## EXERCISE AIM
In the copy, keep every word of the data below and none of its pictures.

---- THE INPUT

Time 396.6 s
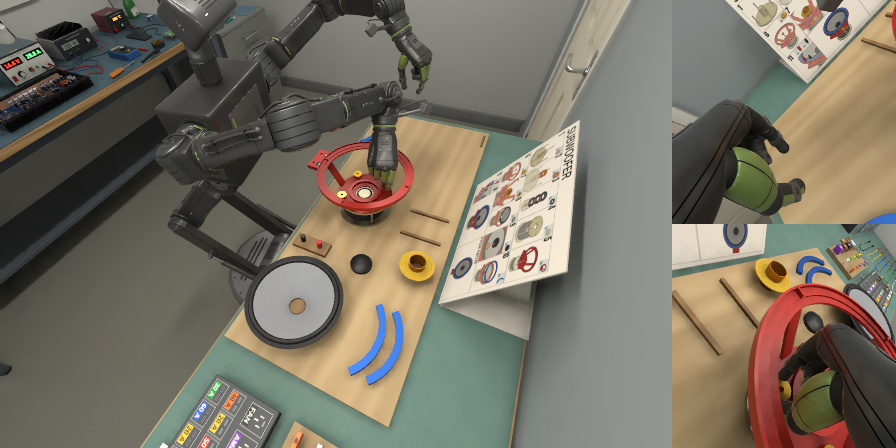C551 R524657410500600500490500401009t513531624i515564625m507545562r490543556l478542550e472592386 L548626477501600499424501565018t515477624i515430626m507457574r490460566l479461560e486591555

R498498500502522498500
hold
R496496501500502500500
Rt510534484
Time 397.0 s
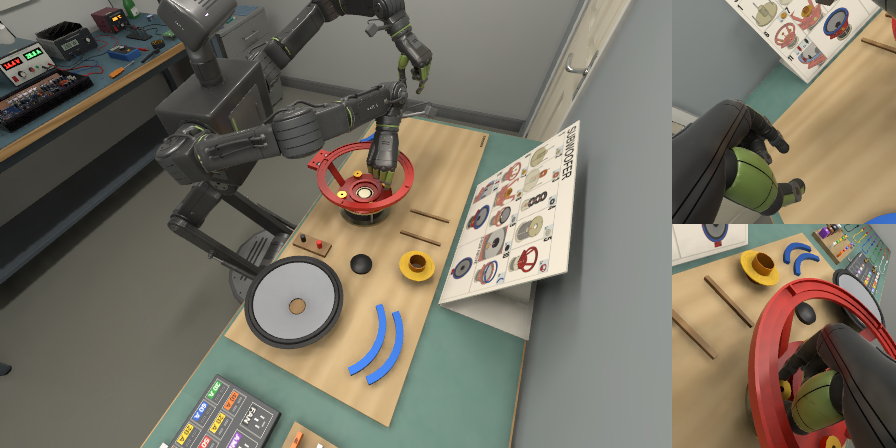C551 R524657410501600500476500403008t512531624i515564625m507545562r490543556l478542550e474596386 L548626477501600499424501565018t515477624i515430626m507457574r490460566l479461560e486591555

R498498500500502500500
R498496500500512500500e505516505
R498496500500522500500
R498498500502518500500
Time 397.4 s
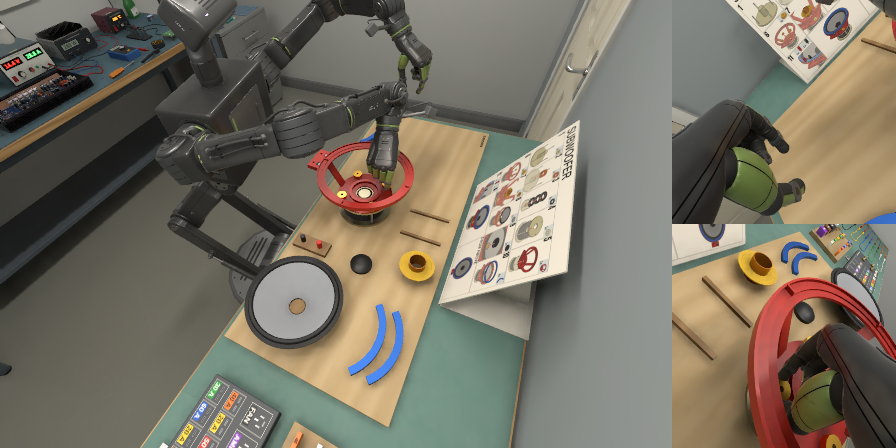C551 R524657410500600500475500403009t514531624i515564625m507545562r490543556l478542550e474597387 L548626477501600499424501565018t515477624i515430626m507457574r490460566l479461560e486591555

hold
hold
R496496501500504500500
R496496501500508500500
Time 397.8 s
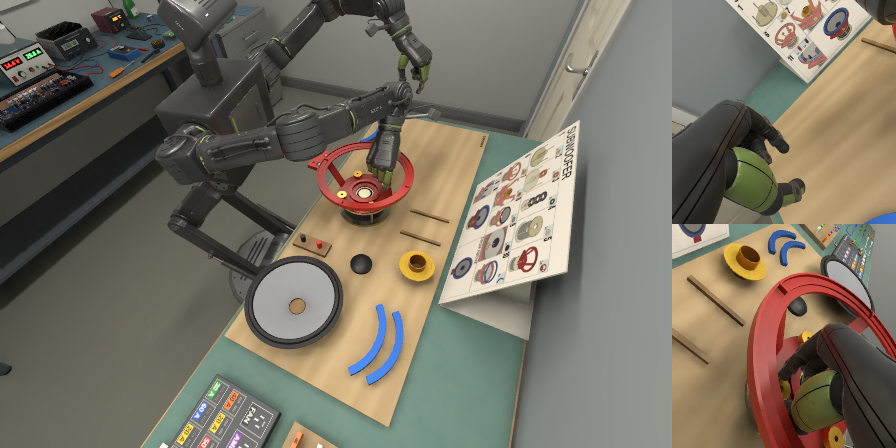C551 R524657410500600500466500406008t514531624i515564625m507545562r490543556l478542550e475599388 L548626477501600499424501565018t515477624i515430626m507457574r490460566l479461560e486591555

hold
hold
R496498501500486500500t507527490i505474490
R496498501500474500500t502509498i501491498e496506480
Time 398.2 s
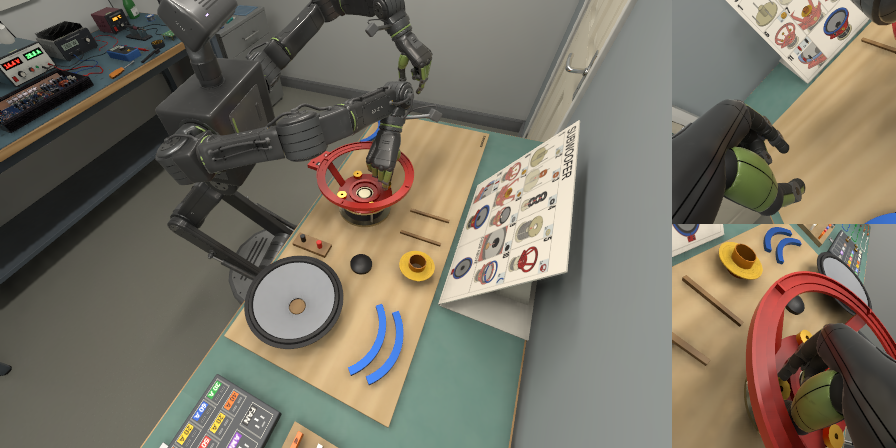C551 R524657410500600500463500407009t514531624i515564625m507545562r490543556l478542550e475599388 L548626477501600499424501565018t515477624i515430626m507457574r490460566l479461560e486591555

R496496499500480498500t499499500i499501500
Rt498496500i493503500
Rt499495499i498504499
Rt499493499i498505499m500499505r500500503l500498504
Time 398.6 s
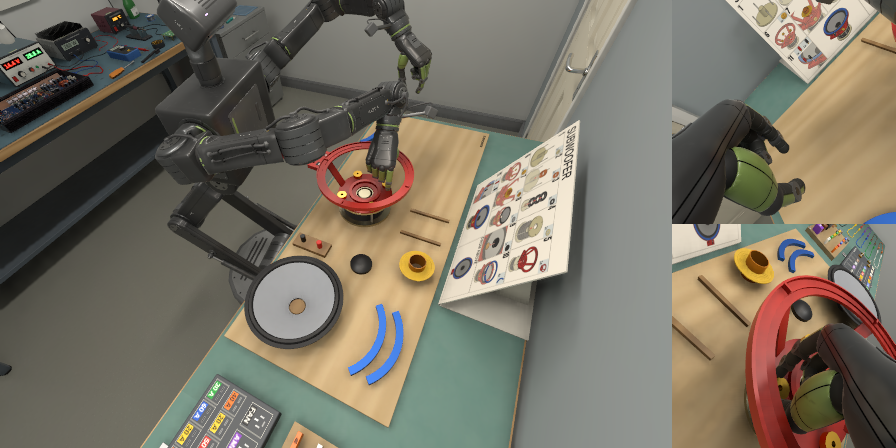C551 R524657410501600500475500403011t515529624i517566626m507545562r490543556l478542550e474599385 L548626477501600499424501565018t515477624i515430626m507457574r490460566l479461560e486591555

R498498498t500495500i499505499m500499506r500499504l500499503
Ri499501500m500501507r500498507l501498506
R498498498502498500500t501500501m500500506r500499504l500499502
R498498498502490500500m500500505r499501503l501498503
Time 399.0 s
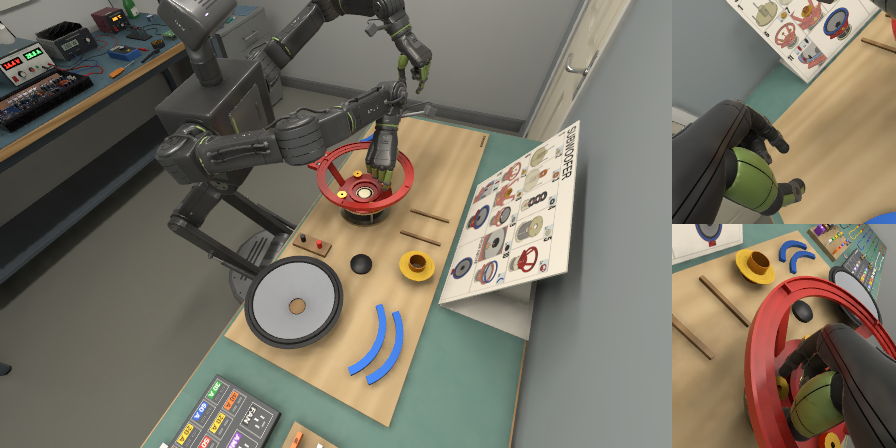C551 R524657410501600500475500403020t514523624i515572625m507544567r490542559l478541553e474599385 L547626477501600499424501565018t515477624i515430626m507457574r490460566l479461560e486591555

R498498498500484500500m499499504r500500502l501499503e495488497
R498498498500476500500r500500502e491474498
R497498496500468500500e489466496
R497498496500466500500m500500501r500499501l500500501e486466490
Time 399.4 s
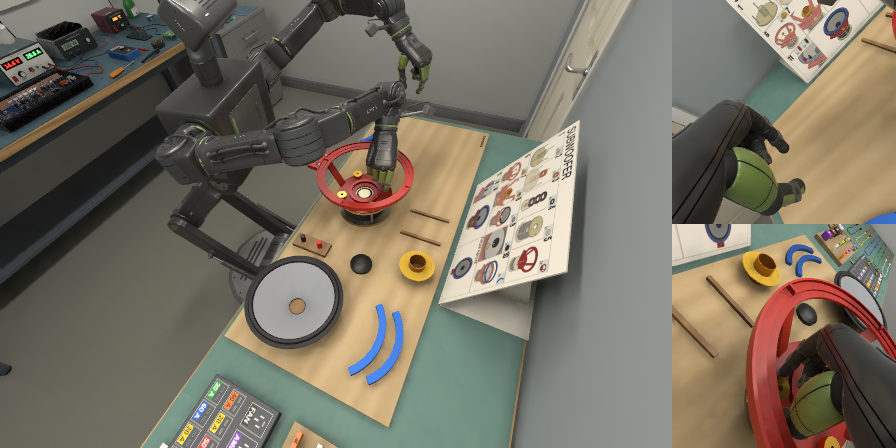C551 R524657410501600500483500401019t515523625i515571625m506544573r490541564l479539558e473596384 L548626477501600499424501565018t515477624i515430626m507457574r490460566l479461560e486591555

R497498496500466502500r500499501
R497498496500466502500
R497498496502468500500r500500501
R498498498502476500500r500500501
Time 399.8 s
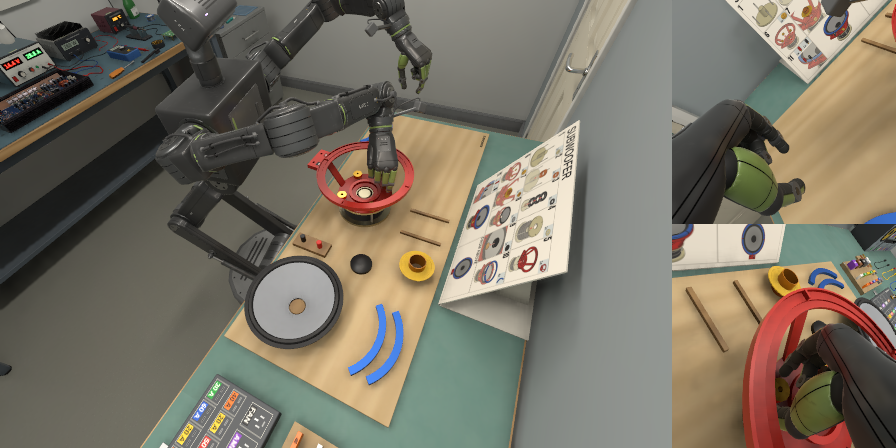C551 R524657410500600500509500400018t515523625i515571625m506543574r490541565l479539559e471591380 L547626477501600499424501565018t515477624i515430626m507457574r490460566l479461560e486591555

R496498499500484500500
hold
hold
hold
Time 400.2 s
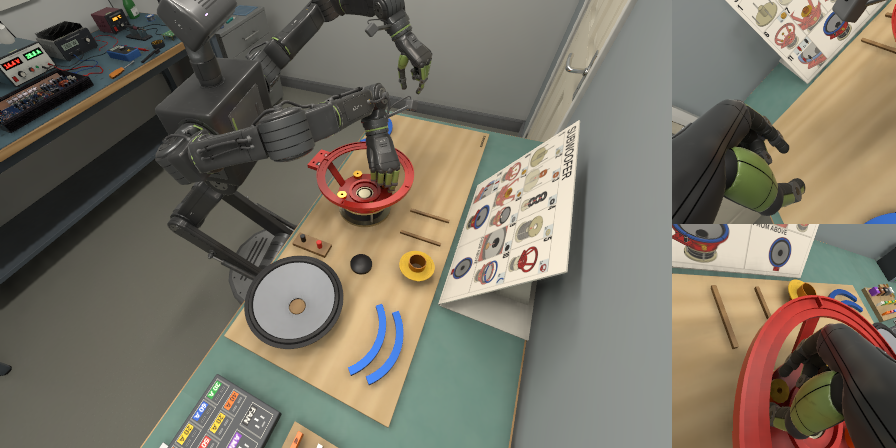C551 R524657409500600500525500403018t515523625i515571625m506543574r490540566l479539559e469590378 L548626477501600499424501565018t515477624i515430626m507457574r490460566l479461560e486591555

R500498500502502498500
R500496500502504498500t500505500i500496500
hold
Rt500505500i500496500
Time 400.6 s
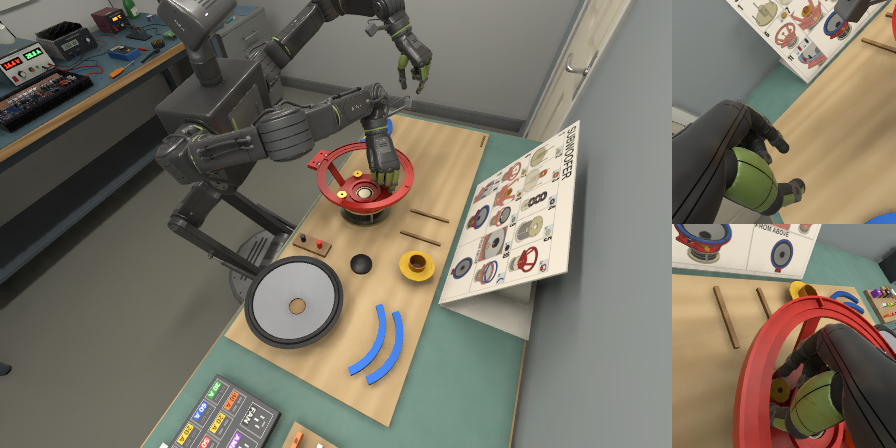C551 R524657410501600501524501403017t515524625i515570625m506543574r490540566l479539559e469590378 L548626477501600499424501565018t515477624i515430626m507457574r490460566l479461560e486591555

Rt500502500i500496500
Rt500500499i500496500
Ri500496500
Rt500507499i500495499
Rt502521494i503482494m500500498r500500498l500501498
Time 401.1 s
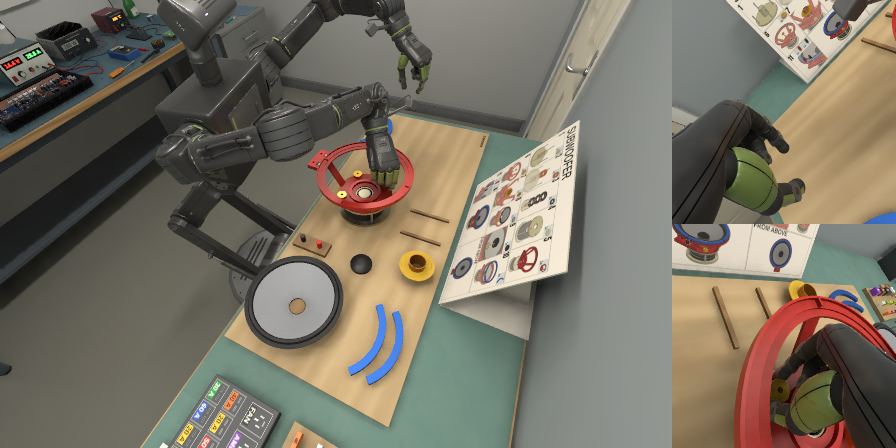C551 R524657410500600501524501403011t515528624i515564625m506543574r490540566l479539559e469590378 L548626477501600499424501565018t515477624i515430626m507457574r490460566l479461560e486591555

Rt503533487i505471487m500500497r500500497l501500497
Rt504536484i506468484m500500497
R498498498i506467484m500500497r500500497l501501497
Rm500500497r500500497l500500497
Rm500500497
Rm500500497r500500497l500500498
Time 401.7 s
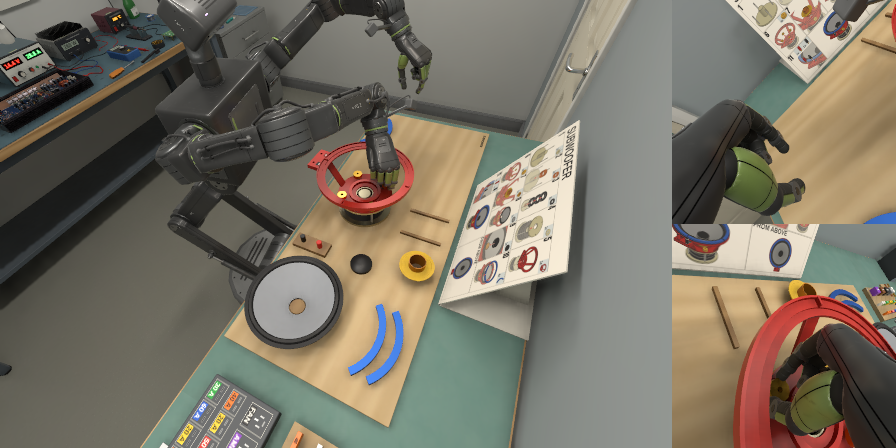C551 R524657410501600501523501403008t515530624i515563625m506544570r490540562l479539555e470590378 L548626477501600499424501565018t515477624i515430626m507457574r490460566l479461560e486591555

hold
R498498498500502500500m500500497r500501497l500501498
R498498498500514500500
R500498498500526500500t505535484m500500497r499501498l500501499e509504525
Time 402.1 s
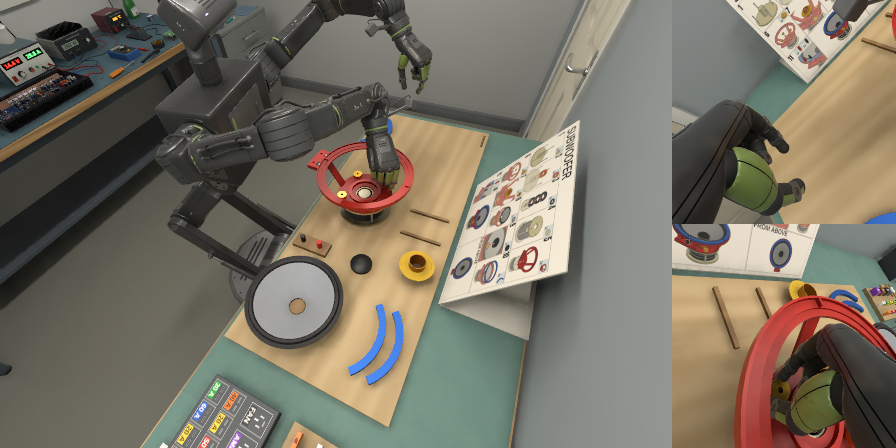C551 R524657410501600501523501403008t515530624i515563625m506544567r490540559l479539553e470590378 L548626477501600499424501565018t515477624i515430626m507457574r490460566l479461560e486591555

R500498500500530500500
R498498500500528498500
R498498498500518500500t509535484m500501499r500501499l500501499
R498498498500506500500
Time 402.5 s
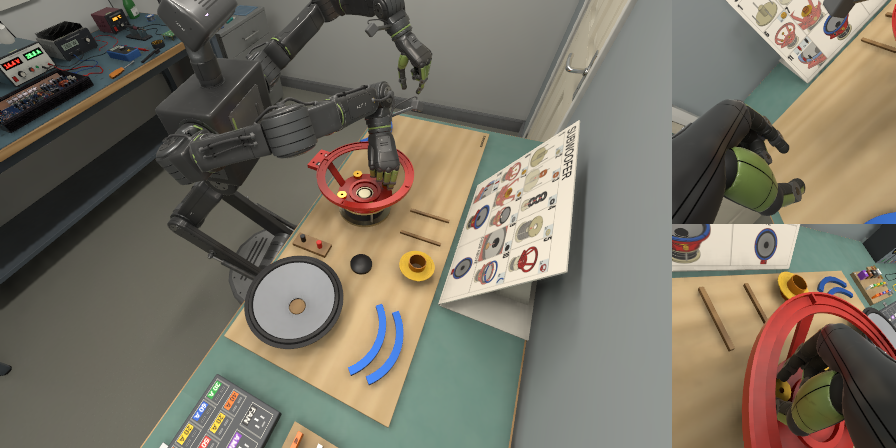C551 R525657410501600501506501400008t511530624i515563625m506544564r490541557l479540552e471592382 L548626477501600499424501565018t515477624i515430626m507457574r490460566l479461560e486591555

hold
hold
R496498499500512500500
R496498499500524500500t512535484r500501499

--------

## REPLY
Time 396.6 s
C551 R524657410500600500490500401009t513531624i515564625m507545562r490543556l478542550e472592386 L548626477501600499424501565018t515477624i515430626m507457574r490460566l479461560e486591555

R498498500502522498500
hold
R496496501500502500500
Rt510534484
Time 397.0 s
C551 R524657410501600500476500403008t512531624i515564625m507545562r490543556l478542550e474596386 L548626477501600499424501565018t515477624i515430626m507457574r490460566l479461560e486591555

R498498500500502500500
R498496500500512500500e505516505
R498496500500522500500
R498498500502518500500
Time 397.4 s
C551 R524657410500600500475500403009t514531624i515564625m507545562r490543556l478542550e474597387 L548626477501600499424501565018t515477624i515430626m507457574r490460566l479461560e486591555

hold
hold
R496496501500504500500
R496496501500508500500
Time 397.8 s
C551 R524657410500600500466500406008t514531624i515564625m507545562r490543556l478542550e475599388 L548626477501600499424501565018t515477624i515430626m507457574r490460566l479461560e486591555

hold
hold
R496498501500486500500t507527490i505474490
R496498501500474500500t502509498i501491498e496506480
Time 398.2 s
C551 R524657410500600500463500407009t514531624i515564625m507545562r490543556l478542550e475599388 L548626477501600499424501565018t515477624i515430626m507457574r490460566l479461560e486591555

R496496499500480498500t499499500i499501500
Rt498496500i493503500
Rt499495499i498504499
Rt499493499i498505499m500499505r500500503l500498504
Time 398.6 s
C551 R524657410501600500475500403011t515529624i517566626m507545562r490543556l478542550e474599385 L548626477501600499424501565018t515477624i515430626m507457574r490460566l479461560e486591555

R498498498t500495500i499505499m500499506r500499504l500499503
Ri499501500m500501507r500498507l501498506
R498498498502498500500t501500501m500500506r500499504l500499502
R498498498502490500500m500500505r499501503l501498503
Time 399.0 s
C551 R524657410501600500475500403020t514523624i515572625m507544567r490542559l478541553e474599385 L547626477501600499424501565018t515477624i515430626m507457574r490460566l479461560e486591555

R498498498500484500500m499499504r500500502l501499503e495488497
R498498498500476500500r500500502e491474498
R497498496500468500500e489466496
R497498496500466500500m500500501r500499501l500500501e486466490
Time 399.4 s
C551 R524657410501600500483500401019t515523625i515571625m506544573r490541564l479539558e473596384 L548626477501600499424501565018t515477624i515430626m507457574r490460566l479461560e486591555

R497498496500466502500r500499501
R497498496500466502500
R497498496502468500500r500500501
R498498498502476500500r500500501
Time 399.8 s
C551 R524657410500600500509500400018t515523625i515571625m506543574r490541565l479539559e471591380 L547626477501600499424501565018t515477624i515430626m507457574r490460566l479461560e486591555

R496498499500484500500
hold
hold
hold
Time 400.2 s
C551 R524657409500600500525500403018t515523625i515571625m506543574r490540566l479539559e469590378 L548626477501600499424501565018t515477624i515430626m507457574r490460566l479461560e486591555

R500498500502502498500
R500496500502504498500t500505500i500496500
hold
Rt500505500i500496500
Time 400.6 s
C551 R524657410501600501524501403017t515524625i515570625m506543574r490540566l479539559e469590378 L548626477501600499424501565018t515477624i515430626m507457574r490460566l479461560e486591555

Rt500502500i500496500
Rt500500499i500496500
Ri500496500
Rt500507499i500495499
Rt502521494i503482494m500500498r500500498l500501498
Time 401.1 s
C551 R524657410500600501524501403011t515528624i515564625m506543574r490540566l479539559e469590378 L548626477501600499424501565018t515477624i515430626m507457574r490460566l479461560e486591555

Rt503533487i505471487m500500497r500500497l501500497
Rt504536484i506468484m500500497
R498498498i506467484m500500497r500500497l501501497
Rm500500497r500500497l500500497
Rm500500497
Rm500500497r500500497l500500498
Time 401.7 s
C551 R524657410501600501523501403008t515530624i515563625m506544570r490540562l479539555e470590378 L548626477501600499424501565018t515477624i515430626m507457574r490460566l479461560e486591555

hold
R498498498500502500500m500500497r500501497l500501498
R498498498500514500500
R500498498500526500500t505535484m500500497r499501498l500501499e509504525
Time 402.1 s
C551 R524657410501600501523501403008t515530624i515563625m506544567r490540559l479539553e470590378 L548626477501600499424501565018t515477624i515430626m507457574r490460566l479461560e486591555

R500498500500530500500
R498498500500528498500
R498498498500518500500t509535484m500501499r500501499l500501499
R498498498500506500500
Time 402.5 s
C551 R525657410501600501506501400008t511530624i515563625m506544564r490541557l479540552e471592382 L548626477501600499424501565018t515477624i515430626m507457574r490460566l479461560e486591555

hold
hold
R496498499500512500500
R496498499500524500500t512535484r500501499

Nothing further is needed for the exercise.